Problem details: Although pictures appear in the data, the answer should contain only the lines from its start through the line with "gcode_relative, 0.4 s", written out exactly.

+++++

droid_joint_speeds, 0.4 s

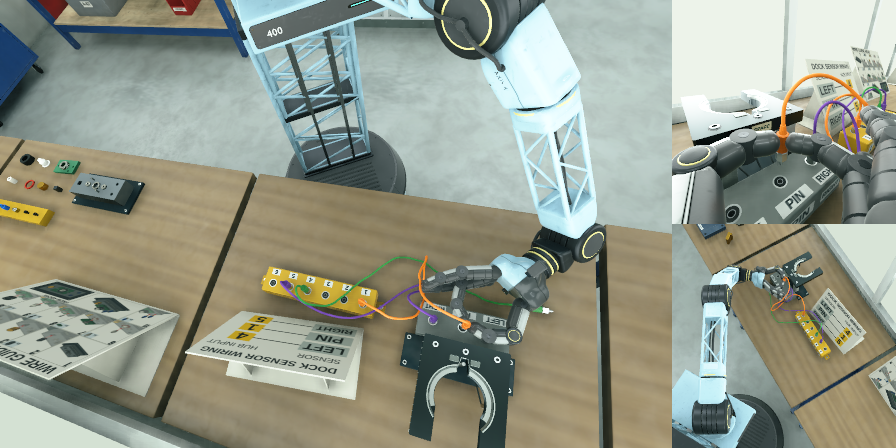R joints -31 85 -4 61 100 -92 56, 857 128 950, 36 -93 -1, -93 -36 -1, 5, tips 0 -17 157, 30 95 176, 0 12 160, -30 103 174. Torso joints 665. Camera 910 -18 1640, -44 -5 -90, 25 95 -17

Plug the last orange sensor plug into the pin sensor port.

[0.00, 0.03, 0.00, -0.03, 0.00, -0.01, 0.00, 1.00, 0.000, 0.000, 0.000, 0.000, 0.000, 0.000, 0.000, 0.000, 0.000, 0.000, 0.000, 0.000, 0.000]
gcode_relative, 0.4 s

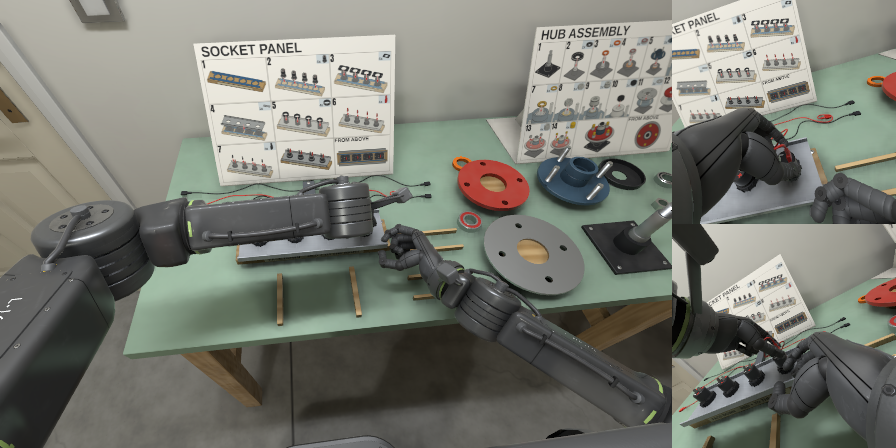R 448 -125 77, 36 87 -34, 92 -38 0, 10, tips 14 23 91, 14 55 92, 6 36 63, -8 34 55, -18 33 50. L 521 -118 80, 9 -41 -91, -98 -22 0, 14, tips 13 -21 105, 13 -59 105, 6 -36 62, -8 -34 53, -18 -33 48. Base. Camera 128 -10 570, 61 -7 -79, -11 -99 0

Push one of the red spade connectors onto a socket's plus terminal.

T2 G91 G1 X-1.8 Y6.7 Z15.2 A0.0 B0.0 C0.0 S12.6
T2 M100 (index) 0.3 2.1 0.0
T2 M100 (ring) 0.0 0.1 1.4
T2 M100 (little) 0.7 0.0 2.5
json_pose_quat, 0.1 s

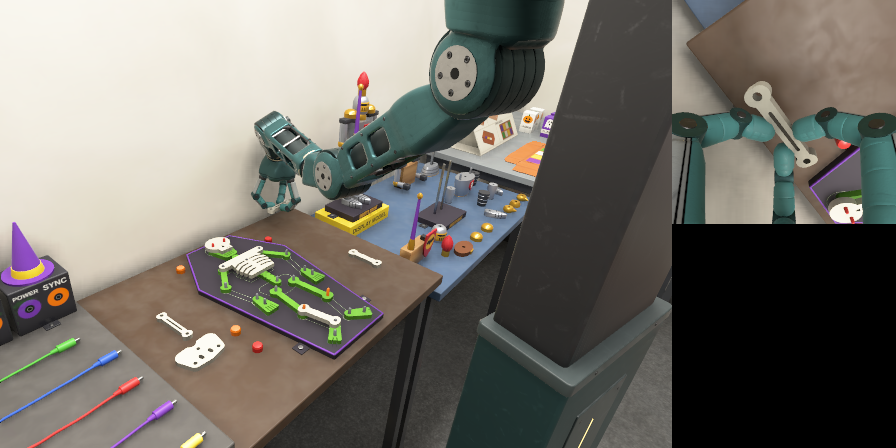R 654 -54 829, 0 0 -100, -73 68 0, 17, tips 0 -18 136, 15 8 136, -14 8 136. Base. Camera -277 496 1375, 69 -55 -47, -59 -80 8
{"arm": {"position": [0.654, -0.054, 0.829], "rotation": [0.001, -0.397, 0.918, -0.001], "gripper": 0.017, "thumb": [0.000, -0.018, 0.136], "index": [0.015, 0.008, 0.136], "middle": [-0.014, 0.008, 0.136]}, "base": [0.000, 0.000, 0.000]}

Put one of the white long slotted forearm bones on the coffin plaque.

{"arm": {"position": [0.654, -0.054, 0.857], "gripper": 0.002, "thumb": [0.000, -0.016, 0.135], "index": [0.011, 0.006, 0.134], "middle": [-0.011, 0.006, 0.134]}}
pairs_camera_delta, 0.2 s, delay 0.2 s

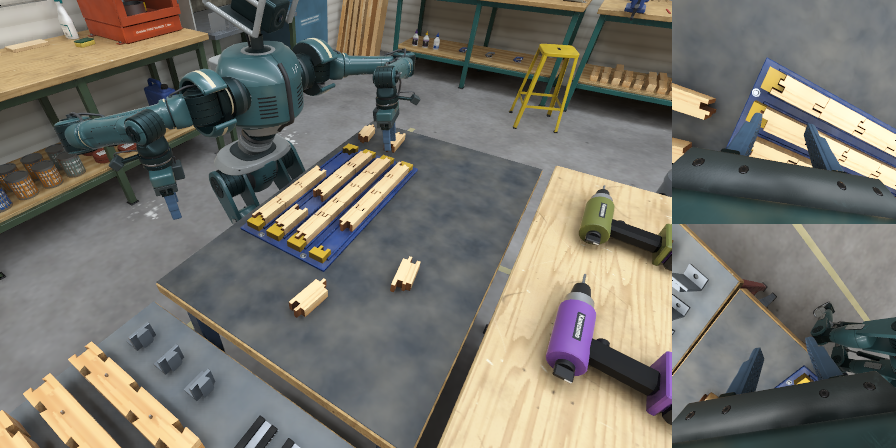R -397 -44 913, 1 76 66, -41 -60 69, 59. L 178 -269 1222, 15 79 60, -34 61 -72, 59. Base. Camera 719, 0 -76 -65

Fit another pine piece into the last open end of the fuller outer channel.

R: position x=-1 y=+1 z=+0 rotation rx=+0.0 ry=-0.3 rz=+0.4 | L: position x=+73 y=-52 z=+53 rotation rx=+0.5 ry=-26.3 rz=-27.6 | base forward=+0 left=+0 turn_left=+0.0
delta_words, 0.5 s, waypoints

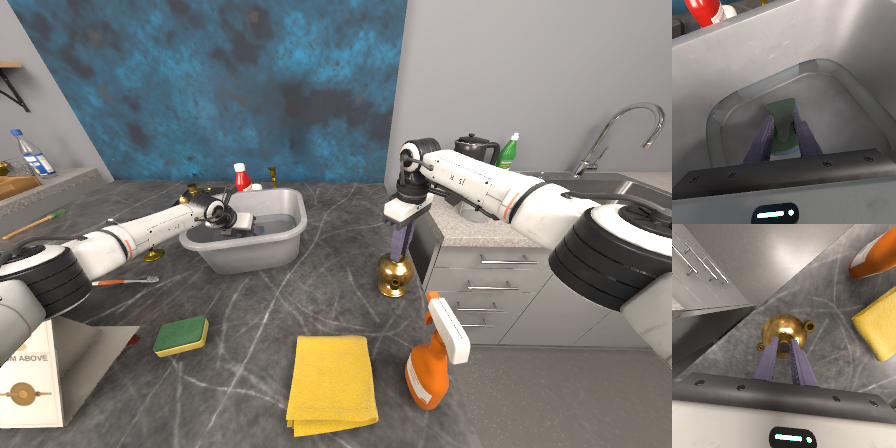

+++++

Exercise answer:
droid_joint_speeds, 0.4 s

R joints -31 85 -4 61 100 -92 56, 857 128 950, 36 -93 -1, -93 -36 -1, 5, tips 0 -17 157, 30 95 176, 0 12 160, -30 103 174. Torso joints 665. Camera 910 -18 1640, -44 -5 -90, 25 95 -17

Plug the last orange sensor plug into the pin sensor port.

[0.00, 0.03, 0.00, -0.03, 0.00, -0.01, 0.00, 1.00, 0.000, 0.000, 0.000, 0.000, 0.000, 0.000, 0.000, 0.000, 0.000, 0.000, 0.000, 0.000, 0.000]
gcode_relative, 0.4 s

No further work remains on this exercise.